Chapman is personally especially keen to get back into the office, saying relationships and interactions are of the utmost importance to a company like Arup.

“As an organisation that is relationship-based, people-based, the interaction between our people is very important,” he explains. 

“At the moment we’re sort of trading on capital that we built up in the past where people know each other and trust each other and are able to communicate very well remotely,” he adds.

“But we’re conscious in a way that that’s got a rate of diminution attached to it. Lots of firms are effectively burning through human capital built up over many years right now.”

London cannot recover without its workers

He also says Arup has a responsibility to get people back into the office safely in order to help out London’s flagging economy.

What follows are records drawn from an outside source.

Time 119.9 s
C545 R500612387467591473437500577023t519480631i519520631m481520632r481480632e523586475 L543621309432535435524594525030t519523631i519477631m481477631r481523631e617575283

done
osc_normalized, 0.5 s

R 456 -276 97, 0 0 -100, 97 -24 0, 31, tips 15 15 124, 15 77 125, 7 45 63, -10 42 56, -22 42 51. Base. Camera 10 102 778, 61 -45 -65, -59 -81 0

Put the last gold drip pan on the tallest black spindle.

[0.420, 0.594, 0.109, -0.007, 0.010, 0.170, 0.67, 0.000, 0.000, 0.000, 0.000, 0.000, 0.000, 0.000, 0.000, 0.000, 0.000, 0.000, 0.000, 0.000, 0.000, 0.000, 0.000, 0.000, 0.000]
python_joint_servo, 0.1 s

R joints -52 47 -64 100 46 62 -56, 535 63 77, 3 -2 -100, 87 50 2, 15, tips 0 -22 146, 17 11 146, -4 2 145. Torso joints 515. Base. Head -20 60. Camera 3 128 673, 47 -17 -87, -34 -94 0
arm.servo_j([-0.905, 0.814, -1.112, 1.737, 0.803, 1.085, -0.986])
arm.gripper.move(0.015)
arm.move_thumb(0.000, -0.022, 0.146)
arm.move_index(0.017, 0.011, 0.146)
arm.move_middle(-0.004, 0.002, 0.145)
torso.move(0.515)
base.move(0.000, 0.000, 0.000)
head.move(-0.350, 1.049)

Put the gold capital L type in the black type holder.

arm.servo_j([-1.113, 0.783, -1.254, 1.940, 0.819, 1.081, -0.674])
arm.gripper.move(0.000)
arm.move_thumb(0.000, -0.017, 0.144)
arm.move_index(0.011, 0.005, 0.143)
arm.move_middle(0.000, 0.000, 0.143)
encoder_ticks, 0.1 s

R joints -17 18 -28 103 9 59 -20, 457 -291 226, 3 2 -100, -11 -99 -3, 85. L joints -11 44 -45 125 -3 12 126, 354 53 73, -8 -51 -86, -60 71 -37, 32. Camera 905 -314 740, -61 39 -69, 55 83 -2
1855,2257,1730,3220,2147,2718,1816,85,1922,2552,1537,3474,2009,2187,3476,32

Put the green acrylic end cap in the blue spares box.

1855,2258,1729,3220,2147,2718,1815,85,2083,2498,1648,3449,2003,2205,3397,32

“Until more of us start going back to work, the London economy’s not going to take off again,” he warns.

“Arup is one of the largest private sector employers in Camden, with an awful lot of people who are well paid and who do all sorts of things in central London which help the economy. 

“But until we all start joining in with that again, London will keep on suffering.”

But Chapman acknowledges that a return to normality will be far from straightforward.

“There won’t be a quick fix with a vaccine coming very soon,” he says. “So we think it’ll be quite a rocky road back to normal.”

All employers can do, he adds, is make the workplace the safest possible environment for staff. If employers can do that, the rewards can be huge, he believes.

“It’s really good to be back, and I feel really safe here – that’s the message we want to hear back from our staff,” Chapman concludes.